The selection of work highlights 15 contemporary Ukrainian artists, including Oksana Mas, Nazar Bilyk, and Maria Bilyan. Thirteen international artists have also donated pieces, including Richard Deacon, Rachel Kneebone and Zadok Ben-David.

I’ve donated the work ‘Pheonix Rising, Yalta, Ukraine, 2002’ (edition 2/6, 20” x 20 “ pigment print).

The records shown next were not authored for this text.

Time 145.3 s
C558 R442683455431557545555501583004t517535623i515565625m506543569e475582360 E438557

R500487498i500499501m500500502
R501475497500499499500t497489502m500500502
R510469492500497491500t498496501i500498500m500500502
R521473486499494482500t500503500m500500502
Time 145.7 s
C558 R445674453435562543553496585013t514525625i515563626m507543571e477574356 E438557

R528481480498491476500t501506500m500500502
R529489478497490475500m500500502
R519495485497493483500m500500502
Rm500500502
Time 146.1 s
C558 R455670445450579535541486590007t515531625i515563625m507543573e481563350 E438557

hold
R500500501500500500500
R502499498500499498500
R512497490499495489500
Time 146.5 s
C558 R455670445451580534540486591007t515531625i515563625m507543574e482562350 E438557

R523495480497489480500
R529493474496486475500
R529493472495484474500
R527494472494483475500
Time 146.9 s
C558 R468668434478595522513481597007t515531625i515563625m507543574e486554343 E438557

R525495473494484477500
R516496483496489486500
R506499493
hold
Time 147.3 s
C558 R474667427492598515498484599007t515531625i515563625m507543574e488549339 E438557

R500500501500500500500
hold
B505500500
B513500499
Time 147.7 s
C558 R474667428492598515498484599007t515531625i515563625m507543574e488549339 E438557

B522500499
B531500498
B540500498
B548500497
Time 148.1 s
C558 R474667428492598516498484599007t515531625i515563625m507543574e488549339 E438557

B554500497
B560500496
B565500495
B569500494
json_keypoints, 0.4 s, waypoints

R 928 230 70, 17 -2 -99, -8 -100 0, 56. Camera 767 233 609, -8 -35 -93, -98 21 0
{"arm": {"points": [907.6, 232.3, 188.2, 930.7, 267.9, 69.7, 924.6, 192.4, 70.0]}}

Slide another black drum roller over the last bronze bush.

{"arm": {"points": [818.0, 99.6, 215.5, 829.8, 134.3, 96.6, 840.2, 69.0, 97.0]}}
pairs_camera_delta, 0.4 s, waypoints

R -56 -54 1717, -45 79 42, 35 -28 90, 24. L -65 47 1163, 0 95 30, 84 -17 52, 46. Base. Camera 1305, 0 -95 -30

Available to bid here: https://www.sothebys.com/en/buy/auction/2022/contemporary-discoveries-2/phoenix-rising-yalta-ukraine-2002

Caption: Yalta is a resort city on the southern coast of the Crimean Peninsula in Ukraine, surrounded by the Black Sea. In Communist times it was the playground of the Politburo, with the party faithful rewarded with a week in a sanatorium housed in a former Imperial palace. The local population of 100,000 would swell to over a million in the summer as Soviets flocked to its spas and beaches. After the collapse of the Soviet Union and years of neglect, at the turn of the millennium Yalta once again became a popular holiday resort for ordinary Ukrainians. Thanks to the Yalta Conference in 1945, the city fashioned an image as a symbolic place of peace and compromise – Roosevelt, Churchill and Stalin met here to divide the spoils of World War II – however, in 2014, Russia annexed the Crimea, claimed it as their territory and most recently have used it as a military post to attack the rest of Ukraine.